The first years of Wright’s life were uneventful — he swam in creeks with his siblings and played ball with neighborhood children.

But that changed when his cousin was abducted and the 14-year-old’s killers were acquitted, prompting Wright and his family to move from Mississippi to Argo, Illinois.

Though the trauma stuck with him, those who spoke at Wright’s funeral said he was dedicated to helping all people.

Stanley Buford, who knew Wright for 10 years and wrote a book about him, said his friend was a man who “extolled the virtues of moving forward without having spite in your heart.”

“Nothing bothered him,” Buford said after speaking before mourners. “I’d call to encourage him when he was close [to dying], and he would end up encouraging me.”

Others called him an inspiration, describing Wright as the kind of man you’d want as a friend and someone who “became a father figure for all.”

Wheeler Parker Jr., pastor at Argo Temple Church of God in Christ, said Wright was a “no-nonsense man who would also give you the coat off his back.”

When he became a deacon — and later chairman of the deacon board at Argo Temple — there was a palpable change in Wright’s life, Parker said.

“He wanted to help everyone. From the smallest to the greatest — he wanted to help them all. He never had an attitude.”

A pipe fitter by trade, Wright wrote about how the kidnapping of his cousin as the two slept alongside each other affected him and his family.

Emmett, affectionately called “Bobo” by family, urged Wright not to tell his father what he had happened during his visit to Mississippi, Wright wrote in his 2010 book “Simeon’s Story: An Eyewitness Account of the Kidnapping of Emmett Till.”

“‘Please don’t tell your father I whistled at that lady,’ Bobo pleaded.
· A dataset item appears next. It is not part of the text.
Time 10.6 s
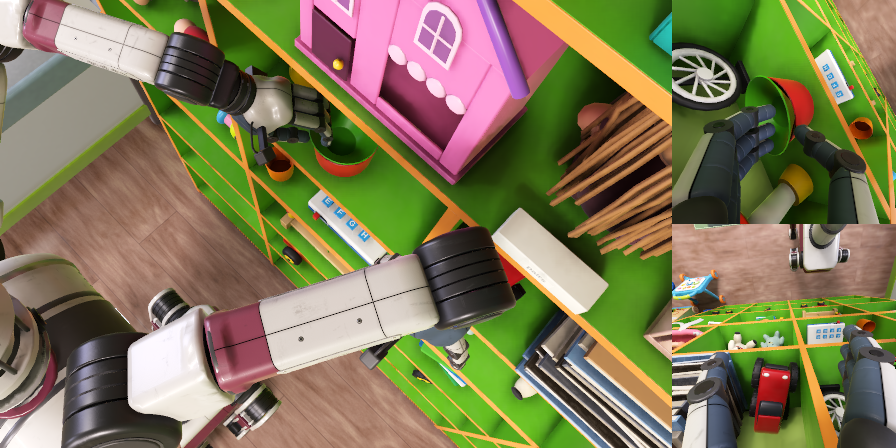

It never occurred to me that Bobo would be killed for whistling at a white woman,” Wright wrote.

“We should have” told, Wright said in a 2010 interview near Burr Oak Cemetery in Alsip, where Emmett and his mother are buried. “We thought we were doing him a favor.”

Though some of the details surrounding the kidnapping and murder of Emmett remain murky, his death was a fuse that helped spark the Civil Rights Movement.

Keith Beauchamp, a documentary filmmaker who befriended Wright and made the 2005 film “The Untold Story of Emmett Louis Till,” remembered Wright as a man who always “aided our struggle to right the wrongs of yesterday.”

“We lost a great voice in the movement last week,” Beauchamp said. “He wasn’t just a person at the pulpit or walking the streets, demanding justice. This was my friend, my hero.”

Wright was involved in many efforts to uncover the truth surrounding his cousin’s abduction. His work with Beauchamp led to the identification of 14 people who were involved with Emmett’s kidnapping and murder.

The 2005 documentary also led to the Justice Department reopening the case.

Wright, along with other family members, fought to keep the spirit and memory of his cousin alive in the decades following his death.

Buford remembers talking with his friend earlier this year, when Carolyn Bryant (now known as Carolyn Donham) recanted her claims that the teen had made sexual advances toward her.

“I remember calling and asking him what he thought, and he said, ‘She had all of that time to say what happened after the incident,’” Buford said. “‘She sat with it all those years, what more can I say than that?’”

That call is one that sticks out in Buford’s memory – and one that characterizes his friend. He was a “man of few words when it came to issues of our day,” but when asked, he would “opine,” usually positively, about the situation.

“He was so helpful to so many,” Buford said. “He had a talent and a wherewithal that comes with a personality so soaked in history.”

Wright was being buried at Parkholm Cemetery in La Grange Park.